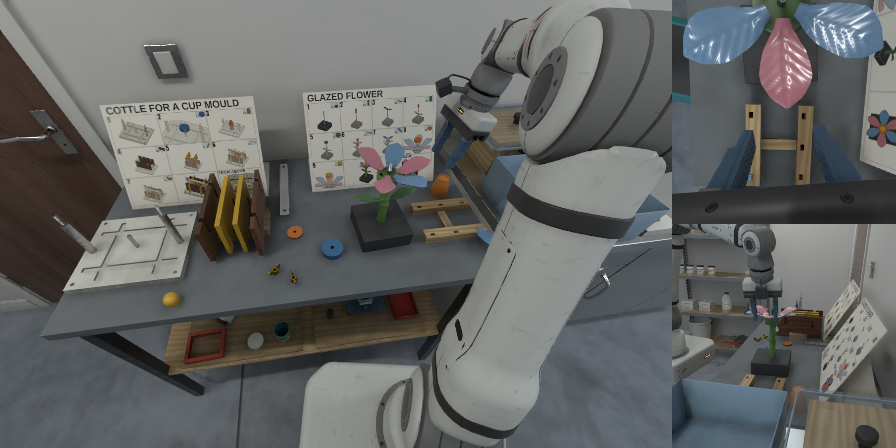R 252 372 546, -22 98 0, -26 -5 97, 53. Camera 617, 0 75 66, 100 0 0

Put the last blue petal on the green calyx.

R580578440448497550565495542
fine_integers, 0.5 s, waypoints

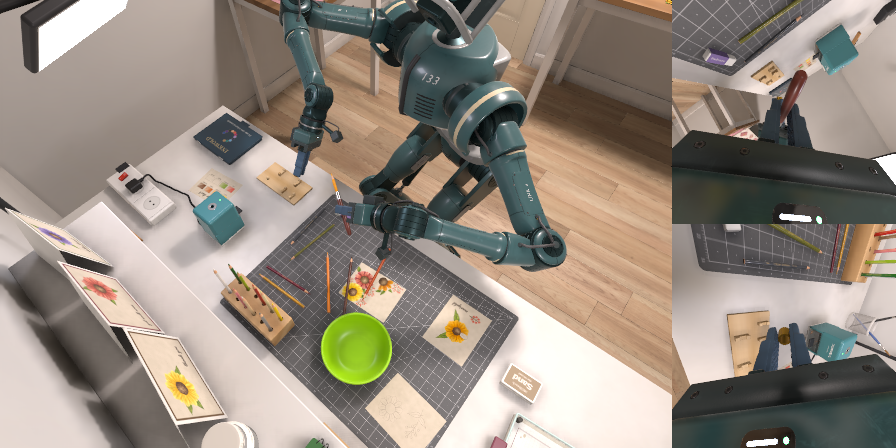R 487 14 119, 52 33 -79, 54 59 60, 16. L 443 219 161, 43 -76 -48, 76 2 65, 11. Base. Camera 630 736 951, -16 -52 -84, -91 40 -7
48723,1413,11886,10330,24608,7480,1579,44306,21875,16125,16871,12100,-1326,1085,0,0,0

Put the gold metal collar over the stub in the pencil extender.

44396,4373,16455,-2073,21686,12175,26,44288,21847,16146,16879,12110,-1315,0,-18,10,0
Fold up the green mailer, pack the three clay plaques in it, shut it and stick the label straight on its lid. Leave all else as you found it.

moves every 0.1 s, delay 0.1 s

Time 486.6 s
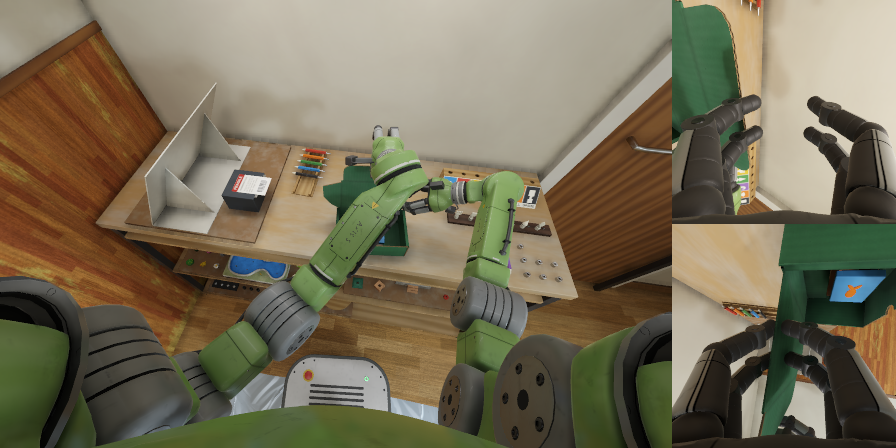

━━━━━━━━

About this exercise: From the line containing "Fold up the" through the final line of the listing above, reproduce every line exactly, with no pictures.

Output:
Fold up the green mailer, pack the three clay plaques in it, shut it and stick the label straight on its lid. Leave all else as you found it.

moves every 0.1 s, delay 0.1 s

Time 486.6 s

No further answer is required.